NEW YORK - A reinsurer argued against confirmation of an arbitration award in a federal court in New York on Feb. 27, saying it had already complied with the award (American Home Assurance Company v. Employers Insurance Company of Wausau, No. 13-cv-05169, S.D. N.Y.).

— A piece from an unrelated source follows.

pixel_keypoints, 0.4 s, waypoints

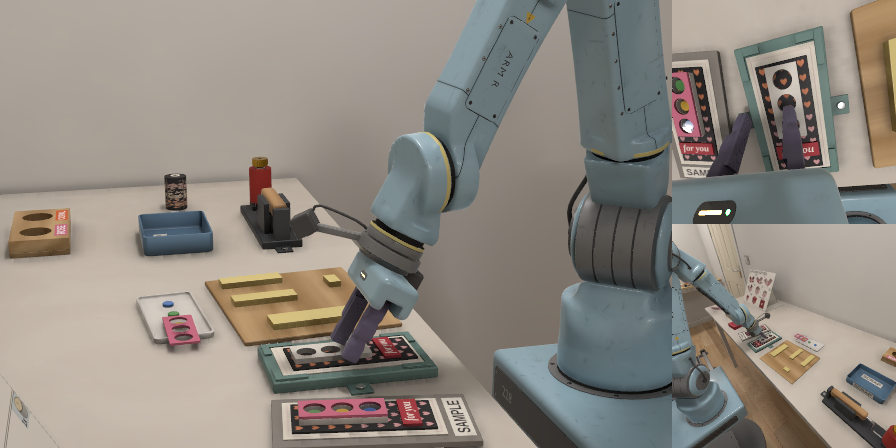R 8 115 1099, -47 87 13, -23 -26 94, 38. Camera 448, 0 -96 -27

OMAHA, Neb. - The Eighth Circuit U.S. Court of Appeals on Feb. 28 concluded that a student cheerleader was injured during a "practice session" under the terms of a university's insurance policy, affirming a lower federal court's ruling that coverage was owed for the injury (Wesley Patterson v. Mutual of Omaha Insurance Co., a Nebraska Corporation, No. 12-3838, 8th Cir.; 2014 U.S. App. LEXIS 3813).
NEW ORLEANS - Relying on answers provided by the Texas Supreme Court, the Fifth Circuit U.S. Court of Appeals on Feb. 26 vacated an entry of summary judgment to an insurer regarding denial of coverage based upon a contractual liability exclusion and remanded the case for further proceedings, reserving to the parties any claims, defenses and arguments other than those related to the contractual liability exclusion (Ewing Construction Company Inc. v. Amerisure Insurance Co., No. 11-40512, 5th Cir.; 2014 U.S. App. LEXIS 3688).